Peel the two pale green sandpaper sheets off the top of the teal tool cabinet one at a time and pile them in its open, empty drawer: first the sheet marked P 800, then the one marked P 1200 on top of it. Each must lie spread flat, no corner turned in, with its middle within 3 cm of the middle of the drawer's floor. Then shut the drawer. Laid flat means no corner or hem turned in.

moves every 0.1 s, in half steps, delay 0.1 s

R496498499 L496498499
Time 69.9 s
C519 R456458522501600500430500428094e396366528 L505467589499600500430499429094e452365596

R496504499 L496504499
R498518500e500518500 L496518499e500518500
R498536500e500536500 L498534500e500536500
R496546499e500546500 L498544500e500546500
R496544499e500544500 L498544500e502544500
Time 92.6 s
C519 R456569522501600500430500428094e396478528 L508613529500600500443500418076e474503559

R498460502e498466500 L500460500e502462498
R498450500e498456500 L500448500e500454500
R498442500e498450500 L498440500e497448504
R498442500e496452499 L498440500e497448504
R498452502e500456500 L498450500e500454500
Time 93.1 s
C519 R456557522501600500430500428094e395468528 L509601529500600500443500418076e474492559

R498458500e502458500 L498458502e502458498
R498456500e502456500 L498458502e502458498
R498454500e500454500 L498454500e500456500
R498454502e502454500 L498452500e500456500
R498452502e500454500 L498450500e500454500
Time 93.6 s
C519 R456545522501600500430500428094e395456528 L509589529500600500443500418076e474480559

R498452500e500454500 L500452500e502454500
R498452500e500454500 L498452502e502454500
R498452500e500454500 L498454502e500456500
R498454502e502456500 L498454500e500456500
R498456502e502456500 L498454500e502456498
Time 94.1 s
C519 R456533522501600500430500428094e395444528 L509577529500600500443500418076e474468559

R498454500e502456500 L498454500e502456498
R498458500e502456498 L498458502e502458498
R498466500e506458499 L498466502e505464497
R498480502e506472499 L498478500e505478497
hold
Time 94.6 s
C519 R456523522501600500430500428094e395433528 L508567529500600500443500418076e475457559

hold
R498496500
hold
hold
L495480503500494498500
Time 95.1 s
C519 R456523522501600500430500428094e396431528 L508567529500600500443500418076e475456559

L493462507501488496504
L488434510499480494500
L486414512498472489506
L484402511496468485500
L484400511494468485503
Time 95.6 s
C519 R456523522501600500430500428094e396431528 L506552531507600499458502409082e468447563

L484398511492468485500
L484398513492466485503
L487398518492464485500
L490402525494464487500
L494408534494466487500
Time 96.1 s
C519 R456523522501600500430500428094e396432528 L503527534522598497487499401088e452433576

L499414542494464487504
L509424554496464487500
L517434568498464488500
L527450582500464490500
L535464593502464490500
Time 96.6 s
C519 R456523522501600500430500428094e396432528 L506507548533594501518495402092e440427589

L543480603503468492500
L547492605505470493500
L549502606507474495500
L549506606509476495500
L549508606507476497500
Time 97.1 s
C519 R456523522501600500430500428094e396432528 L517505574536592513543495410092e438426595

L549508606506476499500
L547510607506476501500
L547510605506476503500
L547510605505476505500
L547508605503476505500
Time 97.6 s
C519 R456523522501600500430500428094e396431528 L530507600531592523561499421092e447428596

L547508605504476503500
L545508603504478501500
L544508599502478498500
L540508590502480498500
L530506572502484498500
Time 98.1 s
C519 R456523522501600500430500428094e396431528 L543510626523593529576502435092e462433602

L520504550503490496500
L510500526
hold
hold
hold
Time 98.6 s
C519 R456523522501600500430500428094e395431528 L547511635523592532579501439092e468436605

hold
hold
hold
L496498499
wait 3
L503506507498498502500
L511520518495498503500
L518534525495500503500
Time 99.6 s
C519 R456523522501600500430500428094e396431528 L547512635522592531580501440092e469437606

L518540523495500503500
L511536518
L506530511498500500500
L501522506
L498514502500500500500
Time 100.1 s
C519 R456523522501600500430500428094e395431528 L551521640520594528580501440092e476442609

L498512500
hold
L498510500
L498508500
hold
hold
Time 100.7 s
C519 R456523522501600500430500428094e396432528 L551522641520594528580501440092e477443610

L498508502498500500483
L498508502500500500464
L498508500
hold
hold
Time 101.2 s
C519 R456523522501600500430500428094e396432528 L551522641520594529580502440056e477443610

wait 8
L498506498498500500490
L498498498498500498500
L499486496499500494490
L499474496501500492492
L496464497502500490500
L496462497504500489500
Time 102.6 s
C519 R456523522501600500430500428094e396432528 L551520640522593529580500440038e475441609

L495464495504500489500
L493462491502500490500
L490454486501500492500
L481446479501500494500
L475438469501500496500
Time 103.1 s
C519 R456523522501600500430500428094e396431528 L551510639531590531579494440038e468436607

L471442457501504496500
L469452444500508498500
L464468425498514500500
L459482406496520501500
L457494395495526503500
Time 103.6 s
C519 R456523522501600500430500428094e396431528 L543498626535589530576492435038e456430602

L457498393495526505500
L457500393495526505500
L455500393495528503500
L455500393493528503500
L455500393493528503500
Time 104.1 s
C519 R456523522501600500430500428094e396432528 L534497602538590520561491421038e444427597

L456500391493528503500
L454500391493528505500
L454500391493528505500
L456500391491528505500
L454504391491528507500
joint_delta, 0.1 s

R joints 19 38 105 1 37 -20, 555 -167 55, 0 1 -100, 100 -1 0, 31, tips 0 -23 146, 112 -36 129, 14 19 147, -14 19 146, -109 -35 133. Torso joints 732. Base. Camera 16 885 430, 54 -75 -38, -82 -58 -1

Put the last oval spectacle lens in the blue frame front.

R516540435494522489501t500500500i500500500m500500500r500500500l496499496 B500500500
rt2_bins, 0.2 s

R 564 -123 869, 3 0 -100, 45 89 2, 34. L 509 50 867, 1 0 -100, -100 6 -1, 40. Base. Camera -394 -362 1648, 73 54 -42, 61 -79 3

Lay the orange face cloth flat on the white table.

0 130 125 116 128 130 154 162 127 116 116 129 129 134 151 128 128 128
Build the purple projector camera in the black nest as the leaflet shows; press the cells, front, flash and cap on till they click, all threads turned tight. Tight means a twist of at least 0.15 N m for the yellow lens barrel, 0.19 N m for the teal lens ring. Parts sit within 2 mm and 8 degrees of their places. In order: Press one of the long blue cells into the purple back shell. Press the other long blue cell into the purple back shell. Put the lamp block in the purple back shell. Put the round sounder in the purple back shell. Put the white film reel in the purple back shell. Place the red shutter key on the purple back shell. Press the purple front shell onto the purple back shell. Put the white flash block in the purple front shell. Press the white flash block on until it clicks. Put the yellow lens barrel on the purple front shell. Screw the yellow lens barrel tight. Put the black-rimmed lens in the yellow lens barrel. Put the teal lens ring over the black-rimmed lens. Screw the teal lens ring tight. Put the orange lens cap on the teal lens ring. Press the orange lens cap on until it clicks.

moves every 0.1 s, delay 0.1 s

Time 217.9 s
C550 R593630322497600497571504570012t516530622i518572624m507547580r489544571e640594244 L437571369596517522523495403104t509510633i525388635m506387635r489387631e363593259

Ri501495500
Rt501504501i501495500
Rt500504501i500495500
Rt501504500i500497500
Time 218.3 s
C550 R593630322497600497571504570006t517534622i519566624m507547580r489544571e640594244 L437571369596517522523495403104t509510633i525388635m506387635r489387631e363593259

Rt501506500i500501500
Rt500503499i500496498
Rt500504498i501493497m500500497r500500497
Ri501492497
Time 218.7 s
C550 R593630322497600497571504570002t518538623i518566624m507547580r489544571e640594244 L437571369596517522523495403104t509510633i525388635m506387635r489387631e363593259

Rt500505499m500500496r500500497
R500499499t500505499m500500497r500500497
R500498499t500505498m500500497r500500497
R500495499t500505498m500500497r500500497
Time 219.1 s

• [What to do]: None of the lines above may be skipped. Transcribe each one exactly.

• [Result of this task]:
Peel the two pale green sandpaper sheets off the top of the teal tool cabinet one at a time and pile them in its open, empty drawer: first the sheet marked P 800, then the one marked P 1200 on top of it. Each must lie spread flat, no corner turned in, with its middle within 3 cm of the middle of the drawer's floor. Then shut the drawer. Laid flat means no corner or hem turned in.

moves every 0.1 s, in half steps, delay 0.1 s

R496498499 L496498499
Time 69.9 s
C519 R456458522501600500430500428094e396366528 L505467589499600500430499429094e452365596

R496504499 L496504499
R498518500e500518500 L496518499e500518500
R498536500e500536500 L498534500e500536500
R496546499e500546500 L498544500e500546500
R496544499e500544500 L498544500e502544500
Time 92.6 s
C519 R456569522501600500430500428094e396478528 L508613529500600500443500418076e474503559

R498460502e498466500 L500460500e502462498
R498450500e498456500 L500448500e500454500
R498442500e498450500 L498440500e497448504
R498442500e496452499 L498440500e497448504
R498452502e500456500 L498450500e500454500
Time 93.1 s
C519 R456557522501600500430500428094e395468528 L509601529500600500443500418076e474492559

R498458500e502458500 L498458502e502458498
R498456500e502456500 L498458502e502458498
R498454500e500454500 L498454500e500456500
R498454502e502454500 L498452500e500456500
R498452502e500454500 L498450500e500454500
Time 93.6 s
C519 R456545522501600500430500428094e395456528 L509589529500600500443500418076e474480559

R498452500e500454500 L500452500e502454500
R498452500e500454500 L498452502e502454500
R498452500e500454500 L498454502e500456500
R498454502e502456500 L498454500e500456500
R498456502e502456500 L498454500e502456498
Time 94.1 s
C519 R456533522501600500430500428094e395444528 L509577529500600500443500418076e474468559

R498454500e502456500 L498454500e502456498
R498458500e502456498 L498458502e502458498
R498466500e506458499 L498466502e505464497
R498480502e506472499 L498478500e505478497
hold
Time 94.6 s
C519 R456523522501600500430500428094e395433528 L508567529500600500443500418076e475457559

hold
R498496500
hold
hold
L495480503500494498500
Time 95.1 s
C519 R456523522501600500430500428094e396431528 L508567529500600500443500418076e475456559

L493462507501488496504
L488434510499480494500
L486414512498472489506
L484402511496468485500
L484400511494468485503
Time 95.6 s
C519 R456523522501600500430500428094e396431528 L506552531507600499458502409082e468447563

L484398511492468485500
L484398513492466485503
L487398518492464485500
L490402525494464487500
L494408534494466487500
Time 96.1 s
C519 R456523522501600500430500428094e396432528 L503527534522598497487499401088e452433576

L499414542494464487504
L509424554496464487500
L517434568498464488500
L527450582500464490500
L535464593502464490500
Time 96.6 s
C519 R456523522501600500430500428094e396432528 L506507548533594501518495402092e440427589

L543480603503468492500
L547492605505470493500
L549502606507474495500
L549506606509476495500
L549508606507476497500
Time 97.1 s
C519 R456523522501600500430500428094e396432528 L517505574536592513543495410092e438426595

L549508606506476499500
L547510607506476501500
L547510605506476503500
L547510605505476505500
L547508605503476505500
Time 97.6 s
C519 R456523522501600500430500428094e396431528 L530507600531592523561499421092e447428596

L547508605504476503500
L545508603504478501500
L544508599502478498500
L540508590502480498500
L530506572502484498500
Time 98.1 s
C519 R456523522501600500430500428094e396431528 L543510626523593529576502435092e462433602

L520504550503490496500
L510500526
hold
hold
hold
Time 98.6 s
C519 R456523522501600500430500428094e395431528 L547511635523592532579501439092e468436605

hold
hold
hold
L496498499
wait 3
L503506507498498502500
L511520518495498503500
L518534525495500503500
Time 99.6 s
C519 R456523522501600500430500428094e396431528 L547512635522592531580501440092e469437606

L518540523495500503500
L511536518
L506530511498500500500
L501522506
L498514502500500500500
Time 100.1 s
C519 R456523522501600500430500428094e395431528 L551521640520594528580501440092e476442609

L498512500
hold
L498510500
L498508500
hold
hold
Time 100.7 s
C519 R456523522501600500430500428094e396432528 L551522641520594528580501440092e477443610

L498508502498500500483
L498508502500500500464
L498508500
hold
hold
Time 101.2 s
C519 R456523522501600500430500428094e396432528 L551522641520594529580502440056e477443610

wait 8
L498506498498500500490
L498498498498500498500
L499486496499500494490
L499474496501500492492
L496464497502500490500
L496462497504500489500
Time 102.6 s
C519 R456523522501600500430500428094e396432528 L551520640522593529580500440038e475441609

L495464495504500489500
L493462491502500490500
L490454486501500492500
L481446479501500494500
L475438469501500496500
Time 103.1 s
C519 R456523522501600500430500428094e396431528 L551510639531590531579494440038e468436607

L471442457501504496500
L469452444500508498500
L464468425498514500500
L459482406496520501500
L457494395495526503500
Time 103.6 s
C519 R456523522501600500430500428094e396431528 L543498626535589530576492435038e456430602

L457498393495526505500
L457500393495526505500
L455500393495528503500
L455500393493528503500
L455500393493528503500
Time 104.1 s
C519 R456523522501600500430500428094e396432528 L534497602538590520561491421038e444427597

L456500391493528503500
L454500391493528505500
L454500391493528505500
L456500391491528505500
L454504391491528507500
joint_delta, 0.1 s

R joints 19 38 105 1 37 -20, 555 -167 55, 0 1 -100, 100 -1 0, 31, tips 0 -23 146, 112 -36 129, 14 19 147, -14 19 146, -109 -35 133. Torso joints 732. Base. Camera 16 885 430, 54 -75 -38, -82 -58 -1

Put the last oval spectacle lens in the blue frame front.

R516540435494522489501t500500500i500500500m500500500r500500500l496499496 B500500500
rt2_bins, 0.2 s

R 564 -123 869, 3 0 -100, 45 89 2, 34. L 509 50 867, 1 0 -100, -100 6 -1, 40. Base. Camera -394 -362 1648, 73 54 -42, 61 -79 3

Lay the orange face cloth flat on the white table.

0 130 125 116 128 130 154 162 127 116 116 129 129 134 151 128 128 128
Build the purple projector camera in the black nest as the leaflet shows; press the cells, front, flash and cap on till they click, all threads turned tight. Tight means a twist of at least 0.15 N m for the yellow lens barrel, 0.19 N m for the teal lens ring. Parts sit within 2 mm and 8 degrees of their places. In order: Press one of the long blue cells into the purple back shell. Press the other long blue cell into the purple back shell. Put the lamp block in the purple back shell. Put the round sounder in the purple back shell. Put the white film reel in the purple back shell. Place the red shutter key on the purple back shell. Press the purple front shell onto the purple back shell. Put the white flash block in the purple front shell. Press the white flash block on until it clicks. Put the yellow lens barrel on the purple front shell. Screw the yellow lens barrel tight. Put the black-rimmed lens in the yellow lens barrel. Put the teal lens ring over the black-rimmed lens. Screw the teal lens ring tight. Put the orange lens cap on the teal lens ring. Press the orange lens cap on until it clicks.

moves every 0.1 s, delay 0.1 s

Time 217.9 s
C550 R593630322497600497571504570012t516530622i518572624m507547580r489544571e640594244 L437571369596517522523495403104t509510633i525388635m506387635r489387631e363593259

Ri501495500
Rt501504501i501495500
Rt500504501i500495500
Rt501504500i500497500
Time 218.3 s
C550 R593630322497600497571504570006t517534622i519566624m507547580r489544571e640594244 L437571369596517522523495403104t509510633i525388635m506387635r489387631e363593259

Rt501506500i500501500
Rt500503499i500496498
Rt500504498i501493497m500500497r500500497
Ri501492497
Time 218.7 s
C550 R593630322497600497571504570002t518538623i518566624m507547580r489544571e640594244 L437571369596517522523495403104t509510633i525388635m506387635r489387631e363593259

Rt500505499m500500496r500500497
R500499499t500505499m500500497r500500497
R500498499t500505498m500500497r500500497
R500495499t500505498m500500497r500500497
Time 219.1 s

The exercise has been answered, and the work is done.